Il docu-film che, in maniera sperimentale, si snoda su un doppio filo narrativo tra realtà e finzione, girato nell'ex Opg di Secondigliano, è stato presentato nell'ambito dell'ultimo appuntamento aperto al pubblico del ciclo di incontri-lezione, formula ideata dal professore Francesco Giordano, per il laboratorio di produzioni audiovisive teatrali e cinematografiche della Facoltà di Scienze Politiche, presso l'Università Orientale di Napoli, che ha suscitato anche quest'anno interesse e sempre più richieste di partecipazione.
Un lavoro sul tema dei diritti negati e del diverso in un momento storico in cui l'interconnessione globale e i fenomeni contemporanei ci impongono di relazionarci alla diversità.
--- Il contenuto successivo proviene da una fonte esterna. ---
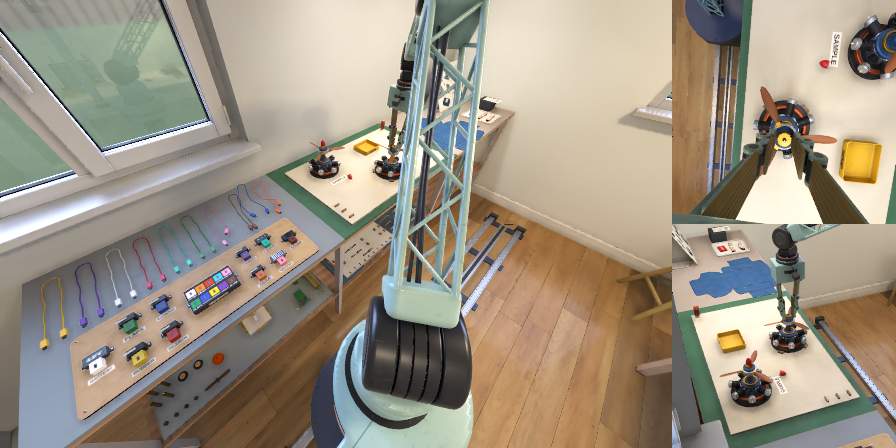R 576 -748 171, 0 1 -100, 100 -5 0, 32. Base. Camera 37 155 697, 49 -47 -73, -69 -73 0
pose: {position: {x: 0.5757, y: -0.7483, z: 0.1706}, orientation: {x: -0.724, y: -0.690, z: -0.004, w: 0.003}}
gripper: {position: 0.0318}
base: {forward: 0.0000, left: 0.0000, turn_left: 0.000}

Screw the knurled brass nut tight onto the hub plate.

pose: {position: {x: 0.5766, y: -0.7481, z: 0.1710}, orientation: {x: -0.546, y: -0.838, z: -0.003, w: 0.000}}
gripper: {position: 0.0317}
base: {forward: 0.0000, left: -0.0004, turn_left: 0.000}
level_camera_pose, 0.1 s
Un film, con sensibilità e professionalità, dà voce al silenzio e assume, nei momenti più alti un aspetto onirico, spiazzante, dovuto all'uso della poesia e di musiche sinfoniche classiche, in rapporto ad un contesto affatto armonico.
All'intervento ha preso parte anche il vice direttore del carcere di Poggioreale Stefano Martone, all'epoca delle riprese direttore dell'ex Opg di Secondigliano, che ha sottolineato come il cinema ha valore terapeutico all'interno delle strutture carcerarie ma anche un valore di messaggio alla società per favorire un'apertura mentale.
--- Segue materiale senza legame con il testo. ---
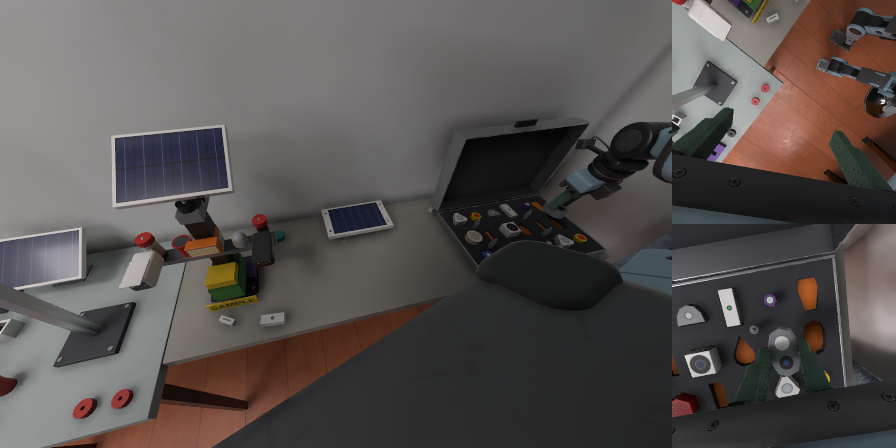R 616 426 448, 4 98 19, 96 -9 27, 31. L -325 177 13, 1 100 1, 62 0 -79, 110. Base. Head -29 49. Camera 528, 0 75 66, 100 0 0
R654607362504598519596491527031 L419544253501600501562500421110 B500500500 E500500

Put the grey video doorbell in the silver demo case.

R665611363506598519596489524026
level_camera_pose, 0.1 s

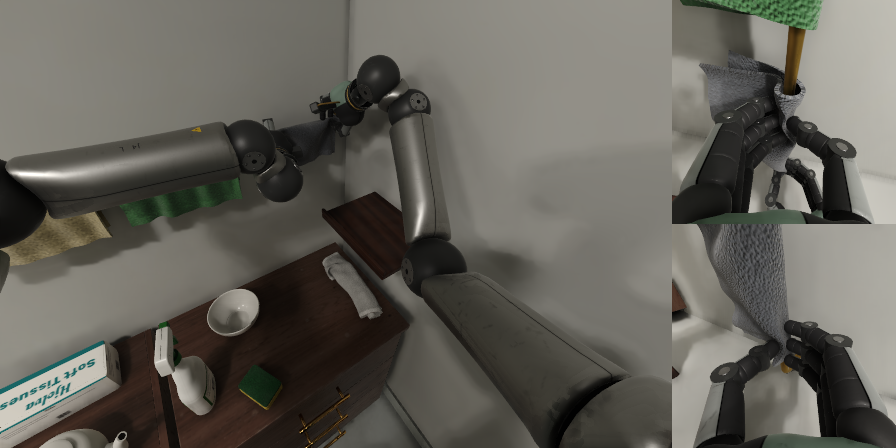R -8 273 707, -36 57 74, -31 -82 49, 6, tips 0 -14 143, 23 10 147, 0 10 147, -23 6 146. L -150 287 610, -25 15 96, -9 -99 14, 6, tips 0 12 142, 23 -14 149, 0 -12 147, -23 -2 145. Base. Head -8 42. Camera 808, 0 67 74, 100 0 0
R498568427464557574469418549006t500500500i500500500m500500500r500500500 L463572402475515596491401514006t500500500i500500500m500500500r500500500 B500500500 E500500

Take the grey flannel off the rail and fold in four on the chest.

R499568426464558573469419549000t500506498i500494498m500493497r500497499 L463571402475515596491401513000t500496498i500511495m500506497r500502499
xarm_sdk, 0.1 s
Martone ha raccontato agli studenti la sua esperienza nell'ex Opg, da direttore "illuminato" che di giorno permetteva l'apertura delle celle del piano superiore, da cui il nome del film suggerito da un internato e che ha sempre provato ad evitare pratiche molto dure, invasive e irrispettose della dignità umana, che solitamente, come documentato, riguardavano le realtà degli ospedali psichiatrici giudiziari come i letti di contenzione.
La realtà degli Ospedali Psichiatrici Giudiziari ora è stata superata dalle cosiddette Rems "Residenze per l'esecuzione delle misure di sicurezza" affidate al Servizio Sanitario nazionale e territoriale. La questione anche alla luce della carenza di personale oltre che di risorse resta complessa, se si pensa che l'istituzione carceraria, come fa riflettere Michel Foucault, nasce come strumento di governo dell'insicurezza sociale attraverso la criminalizzazione della povertà urbana.
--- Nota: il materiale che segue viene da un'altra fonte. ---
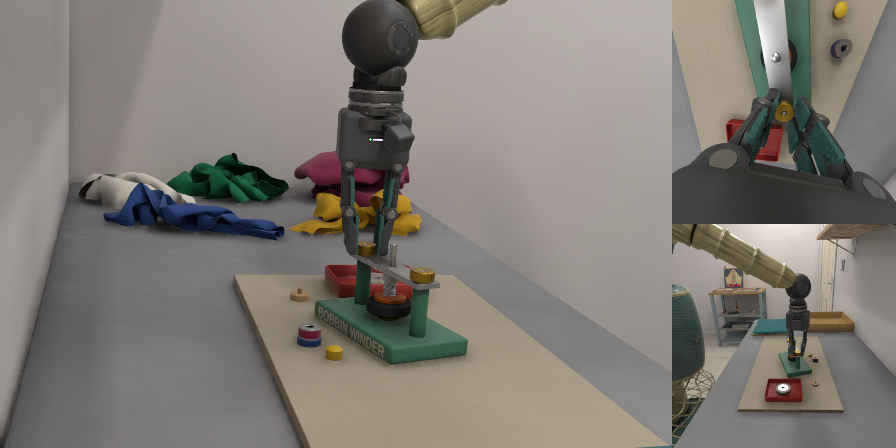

Dalla dignità negata a quella recuperata nel saggio, opera prima della giornalista Valentina Soria: "La leadership nella Pubblica Amministrazione. Viaggio nel penitenziario Di Lauro", edito da Europa Edizioni, in cui si mostra attraverso un caso virtuoso, quello dell'Icatt di Lauro, in provincia di Avellino, oggi istituto a custodia attenuata per madri detenute, come l'inflazione carceraria e la recidiva non siano un fenomeno ineluttabile ma solo una deriva culturale e che attraverso progetti di reinserimento, di formazione e risanamento dei rapporti con la comunità esterna, abbattendo i pregiudizi e creando rete, un cambiamento sia percorribile.
Come sostiene il filosofo Marcel Mauss: "Ogni fenomeno sociale deriva da precise scelte culturali. L'importante è che le opzioni in campo siano sempre presentate come chiare e identificabili". Forse dunque un'alternativa alla deriva del sistema carcerario italiano, criminogeno e criminofago, sembra possibile.